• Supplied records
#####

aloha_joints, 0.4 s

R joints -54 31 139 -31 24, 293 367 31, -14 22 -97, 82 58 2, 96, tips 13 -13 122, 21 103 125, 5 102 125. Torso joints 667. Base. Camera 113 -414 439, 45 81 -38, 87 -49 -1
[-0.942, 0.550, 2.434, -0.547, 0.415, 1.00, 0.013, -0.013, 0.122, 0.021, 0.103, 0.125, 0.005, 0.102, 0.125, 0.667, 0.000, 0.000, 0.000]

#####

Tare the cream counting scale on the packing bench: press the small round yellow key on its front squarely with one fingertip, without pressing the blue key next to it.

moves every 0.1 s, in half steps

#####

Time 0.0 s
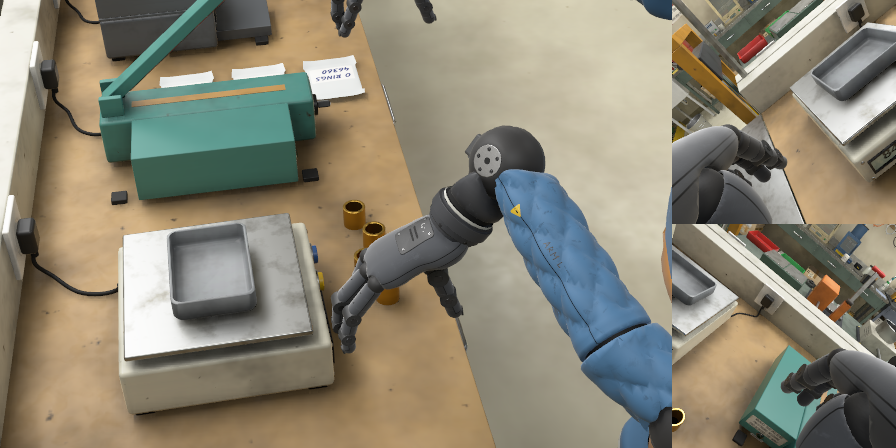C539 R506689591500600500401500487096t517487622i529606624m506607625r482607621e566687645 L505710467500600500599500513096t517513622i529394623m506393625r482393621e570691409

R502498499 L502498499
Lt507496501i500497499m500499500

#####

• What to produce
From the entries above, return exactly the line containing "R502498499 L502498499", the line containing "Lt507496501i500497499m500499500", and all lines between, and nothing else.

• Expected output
R502498499 L502498499
Lt507496501i500497499m500499500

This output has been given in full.